= Fernand Brouez =

Fernand Brouez (1861, in Wasmes – 1900, in Brussels) was the founder and publisher of La Société Nouvelle (The New Society). He initially edited the magazine with Belgian-born Arthur James, whom he met at the Université Libre de Bruxelles', and after 1889 with various other individuals.

The second son of Jules Brouez and Victorine Sapin, Fernand and his older brother Paul both enrolled at the Université Libre de Bruxelles, where Fernand initially failed at his studies. Switching between philosophy, law and medicine, he had still not placed his candidacy for a doctorate by the age of 29. Yet he managed to surround himself with the elite of Belgian, international intellectuals and artists of the time. He believed in socialism and social conscience. On 20 November 1884, the first edition of La Société Nouvelle was published, financed by his father Jules Brouez. It would become the most important magazine on social issues, arts, sciences and literature of the epoch.

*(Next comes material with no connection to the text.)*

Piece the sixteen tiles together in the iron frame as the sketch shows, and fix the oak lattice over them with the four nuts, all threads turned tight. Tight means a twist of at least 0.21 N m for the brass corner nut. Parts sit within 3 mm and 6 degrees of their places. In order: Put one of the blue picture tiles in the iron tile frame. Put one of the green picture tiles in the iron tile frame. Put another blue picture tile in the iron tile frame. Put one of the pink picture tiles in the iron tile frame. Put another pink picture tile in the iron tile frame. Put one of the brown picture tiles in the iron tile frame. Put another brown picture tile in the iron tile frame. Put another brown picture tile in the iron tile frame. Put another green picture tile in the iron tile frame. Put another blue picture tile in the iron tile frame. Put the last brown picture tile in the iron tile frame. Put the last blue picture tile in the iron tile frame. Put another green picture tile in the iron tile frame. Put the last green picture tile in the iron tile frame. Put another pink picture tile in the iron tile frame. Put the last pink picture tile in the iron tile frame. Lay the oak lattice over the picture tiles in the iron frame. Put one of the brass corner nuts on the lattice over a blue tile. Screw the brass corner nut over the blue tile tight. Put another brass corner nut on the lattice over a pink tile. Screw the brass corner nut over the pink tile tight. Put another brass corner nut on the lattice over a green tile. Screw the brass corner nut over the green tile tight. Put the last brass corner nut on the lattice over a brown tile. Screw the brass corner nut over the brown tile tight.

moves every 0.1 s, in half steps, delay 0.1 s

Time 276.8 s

Fernand Brouez's contribution to French speaking Europe remains unparalleled. He fell victim to syphilis, either by sexual contact, his future wife being a possible silent carrier given her past, or according to several credible sources, from a cut at a course in anatomy when studying medicine. In 1896 he married Cornelia Hubertina Doff (1858-1942), the later Neel Doff. The character of André in her second book, Keetje, is based upon Fernand Brouez. Fernand Brouez was buried in the Brouez family vault at the Ixelles Cemetery on 3 July 1900.